Lord Millet in his judgement of the Juliet Bellis and co vs Challinor and others, had the opinion that trust in such a case can be mirrored in four approaches. The lender, the borrower, the purpose and the no one. The lender has to lend knowing the purpose of why he is doing so. The borrower has to specify the reasons for him doing the same. The purpose is the reason behind the whole transaction and finally the no one. A no one is the beneficiary who remains in suspense in case there is an amount that remains. According to Lord Millet, his judgement claims that according to English laws in case of any remaining amounts, the amount has to go back to the borrower and not the lender. The money is for the borrower until the purpose for which it is taken is fulfilled. It is for this reason that the amount becomes a property of trust. He even refers to this section as specific trust. Specific trust in this case makes the plan by Will quite invalid. In case the amount doesn’t serve the purpose that Will has borrowed it for it becomes unviable. The amount will not be returned to Will personal accounts or wealth like he has proposed but will remain part of the assets of the Doors Limited. At this point the plan by Will is no longer viable.
Mosley vs News Group Newspaper
The meeting of Will and Steve is a determination of trust that comes through declaration by the word of mouth. Use of declaratives during conversations in more than one occasions can be a decision to determine trust. With reference to the case of Paul vs Constance, where the judge was supposed to rule on the rightful owner of an account which was initially owned by the deceased. In his ruling the judge ruled that since the deceased had severally declared in his conversation that they shared the account with Ms. Paul. She was the rightful owner of the account. The judge used the exact declaratives words as “this money is as much as yours as it is mine.” This exact statement are declaratives that create trust. Will has used almost similar words with Steve he says, “my wealth is your wealth too.” Such declaration is word enough for justification if trust between the two parties.
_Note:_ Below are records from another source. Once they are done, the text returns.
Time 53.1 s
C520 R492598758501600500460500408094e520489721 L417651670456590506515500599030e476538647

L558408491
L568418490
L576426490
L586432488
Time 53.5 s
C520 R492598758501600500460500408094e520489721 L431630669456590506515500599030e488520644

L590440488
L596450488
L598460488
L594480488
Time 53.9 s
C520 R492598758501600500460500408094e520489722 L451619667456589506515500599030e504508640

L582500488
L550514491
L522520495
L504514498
Steve can therefore claim all the wealth owned by Will.
A similar judgement of Rowe vs Prance, the judge introduced the aspect of being a trustee as a contributor. He relayed that if one has to claim ownership or has to claim being a trustee to a certain account, he has to contribute an equal share to that account. Steve can therefore only claim ownership of Will wealth, if he has contributed to Will’s wealth.
Taking note Will recognize that everything he knows about computers was taught to him by Steve which is the cause of the judgement and ruling in Adams vs Kensington Vestry. The basis of this judgement revolves around the assumption that the latter will do the right things when disposed with similar responsibilities as the ones that Will had.
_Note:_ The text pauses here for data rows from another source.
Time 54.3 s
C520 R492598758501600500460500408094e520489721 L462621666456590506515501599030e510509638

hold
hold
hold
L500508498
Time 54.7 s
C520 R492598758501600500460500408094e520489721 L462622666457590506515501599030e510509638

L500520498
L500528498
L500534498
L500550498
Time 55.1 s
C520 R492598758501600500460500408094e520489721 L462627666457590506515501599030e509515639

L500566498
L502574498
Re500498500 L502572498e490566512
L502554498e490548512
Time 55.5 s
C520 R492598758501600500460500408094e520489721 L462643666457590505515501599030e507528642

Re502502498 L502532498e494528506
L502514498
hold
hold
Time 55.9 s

Considering such implications, Will might lose his wealth to Steve following their lunch time meeting. However, the judgement of the Bieber vs Tether Limited case has an advantage to Will, where he might not lose his properties. The judge declared that a binding relationship has to be struck within the two parties for a trust to be struck. It is for this reason that the Teather company had to pay the settlement amount. Will therefore has not struck a binding partnership relationship with Steve.